A VIN (vehicle identification number) is a string of 17 characters that uniquely identifies a car or motorcycle. These numbers are used around the world and have three standardized formats: one for North America, one for the EU, and one for the rest of the world.
Letters that resemble digits
The characters used in a VIN are digits and capital letters. The letters I, O, and Q are not used to avoid confusion with the numerals 0, 1, and 9. So if you’re not sure whether a character is a digit or a letter, it’s probably a digit.
It would have been better to exclude S than Q. A lower case q looks sorta like a 9, but VINs use capital letters, and an S looks like a 5.
The various parts of a VIN have particular meanings, as documented in the Wikipedia article on VINs. I want to focus on just the check sum, a character whose purpose is to help detect errors in the other characters.
Of the three standards for VINs, only the North American one requires a check sum. The check sum is in the middle of the VIN, the 9th character.
The scheme for computing the check sum is both complicated and weak. The end result is either a digit or an X. There are 33 possibilities for each character (10 digits + 23 letters) and 11 possibilities for a check sum, so the check sum cannot possibly detect all changes to even a single character.
The check sum is computed by first converting all letters to digits, computing a weighted sum of the 17 digits, and taking the remainder by 11. The weights for the 17 characters are
8, 7, 6, 5, 4, 3, 2, 10, 0, 9, 8 ,7 ,6, 5, 4, 3, 2
I don’t see any reason for these weights other than that adjacent weights are different, which is enough to detect transposition of consecutive digits (and characters might not be digits). Maybe the process was deliberately complicated in an attempt to provide a little security by obscurity.
There’s an interesting historical quirk in how the letters are converted to digits: each letter is mapped to a digit with in a somewhat complicated way. More on that here. It has to so with gaps in the EBCDIC values of letters. Letters are not mapped to their EBCDIC values per se, but there are jumps that are explained by corresponding jumps in EBCDIC.
EBCDIC?! Why not ASCII? Both EBCDIC and ASCII go back to 1963. VINs date back to 1954 in the US but were standardized in 1981. Presumably the check sum algorithm using EBCDIC digits became a de facto standard before ASCII was ubiquitous.
A better check sum
Any error detection scheme that uses 11 characters to detect changes in 33 characters is necessarily weak.
A much better approach would be to use a slight variation on the check sum algorithm Douglas Crockford recommended for base 32 encoding described here. Crockford says to take a string of characters from an alphabet of 32 characters, interpret it as a base 32 number, and take the remainder by 37 as the check sum. The same algorithm would work for an alphabet of 33 characters. All that matters is that the number of possible characters is less than 37.

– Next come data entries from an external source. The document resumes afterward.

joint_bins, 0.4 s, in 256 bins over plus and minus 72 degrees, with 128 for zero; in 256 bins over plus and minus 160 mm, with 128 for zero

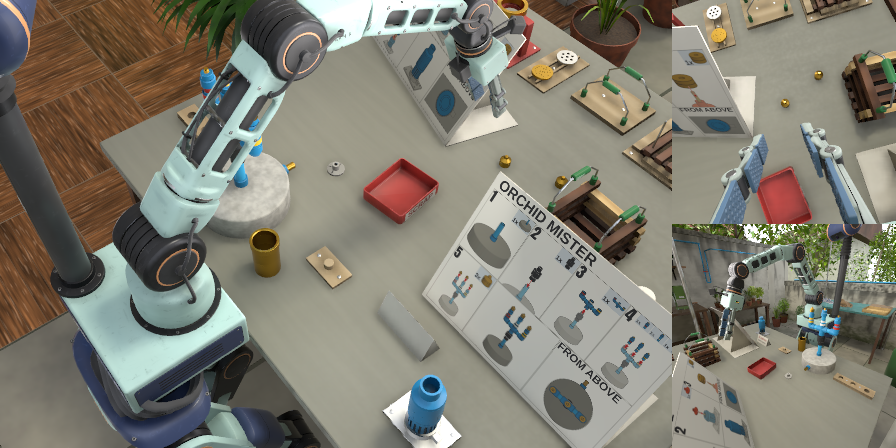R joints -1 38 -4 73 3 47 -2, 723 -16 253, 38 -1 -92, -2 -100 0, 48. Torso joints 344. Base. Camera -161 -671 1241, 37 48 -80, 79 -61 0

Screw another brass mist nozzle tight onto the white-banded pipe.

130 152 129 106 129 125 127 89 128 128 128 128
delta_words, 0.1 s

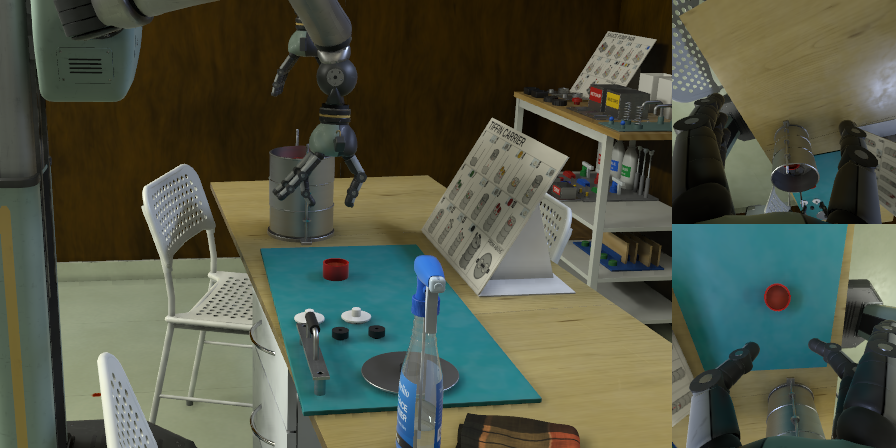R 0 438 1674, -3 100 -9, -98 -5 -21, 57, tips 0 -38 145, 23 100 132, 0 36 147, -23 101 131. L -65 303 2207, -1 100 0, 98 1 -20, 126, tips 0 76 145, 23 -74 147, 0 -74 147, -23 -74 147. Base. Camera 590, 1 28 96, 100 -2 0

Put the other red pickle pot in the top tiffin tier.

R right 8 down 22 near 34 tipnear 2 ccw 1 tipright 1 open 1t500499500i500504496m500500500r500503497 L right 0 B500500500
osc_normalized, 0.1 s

Since the check sum is a number between 0 and 36 inclusive, you need 37 characters to represent it. Crockford recommended using the symbols *, ~, $, =, and U for extra symbols in his base 32 system. His system didn’t use U, and VIN numbers do. But we only need four more characters, so we could use *, ~, $, and =.
The drawback to this system is that it requires four new symbols. The advantage is that any change to a single character would be detected, as would any transposition of adjacent characters. This is proved here.